5% Tween 20 in PBS followed by another resuspension in washing Crizotinib cost buf fer. The labeled cells were detected Inhibitors,Modulators,Libraries in the green channel Inhibitors,Modulators,Libraries of a flow cytometer, CyAn Inhibitors,Modulators,Libraries ADP. FITC conjugated mouse mono clonal IgG1 was used as isotype control. MTT assay Cell viability was estimated by the enzymatic conversion of 3 2,5 diphenyltetrazolium bromide to formazan crystals in live cells. Formazan was dissolved in dimethyl sulfoxide at 90 min after addition of MTT to the culture med ium, and quantified by a spectrophotometer or a micro plate reader at 560 nm. Annexin V and propidium iodide binding assay The OPC cultures were maintained in 60 mm dishes and subjected to various experimental treatments. At 0, 24, and 48 h after these treatments, the culture medium containing detached dead cells was collected, and the attached cells were washed once with 2 ml of Ca2 and Mg2 free HBSS.
The attached cells were removed from the plate by exposure to 0. 5 ml of 0. 05% trypsin at 37 C for 2 min, suspended in 2 ml of GM with 625 ug ml trypsin inhibitor, and collected into a 15 ml tube together with the saved medium and the Ca2 and Mg2 free HBSS used for wash. After centrifuge at 520 xg for 10 min, the pellet was resuspended into 0. 4 ml Inhibitors,Modulators,Libraries of binding buffer D glucose. Five ul of FITC conjugated annexin V solution and propidium iodide were added into 0. 1 ml of the cell suspension. After incubation at room temperature for 15 min in the dark, 0. 3 ml of the bind ing buffer was added to the cell suspension. To deter mine the absolute number of cells Inhibitors,Modulators,Libraries in each preparation, Flow Count fluorospheres were added at a concentra tion of 19 beads ul just before flow cytometry by CyAn ADP.

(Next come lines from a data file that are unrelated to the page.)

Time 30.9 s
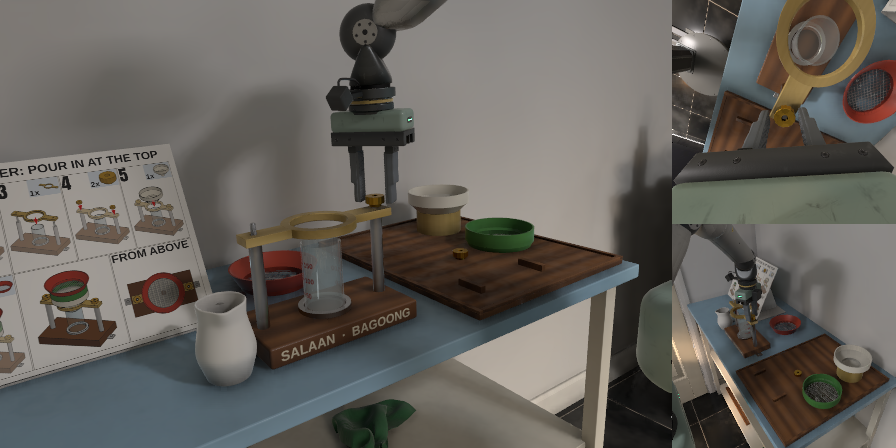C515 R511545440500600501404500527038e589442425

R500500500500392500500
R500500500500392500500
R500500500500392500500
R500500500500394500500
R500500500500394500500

Fluores cence of annexin V FITC and PI were detected in FL 1 and FL 4 channels, respectively. Gatings and data acqui sition and analysis were carried out using Summit soft ware as described previously. Cell death and loss of mitochondrial molarity calculator membrane potential assay Rat OPCs cultured in 24 well plates were treated with the GM or the GM supplemented with IFNg for 12, 18, and 24 h. Prior to collection, cells were incubated with tetramethylrhodamine ethyl ester at 37 C for 30 min. Then, culture medium containing dead cells was collected, and cells were washed once with 0. 5 ml of the Ca2 and Mg2 free HBSS. Attached cells were removed with 150 ul of 0. 05% trypsin for 1 min, suspended in 1 ml of the GM, and collected into a 15 ml tube together with the saved medium and the Ca2 and Mg2 free HBSS used for washing. After cen trifugation with 1500 rpm for 5 min, the supernatant was aspirated and the pellet was kept on ice. Pellets were resuspended with 0. 5 ml PBS containing 5 uM DAPI and 0. 1% BSA immediately prior to analysis by flow cytometry employing a Cyan ADP Flow Cytometer.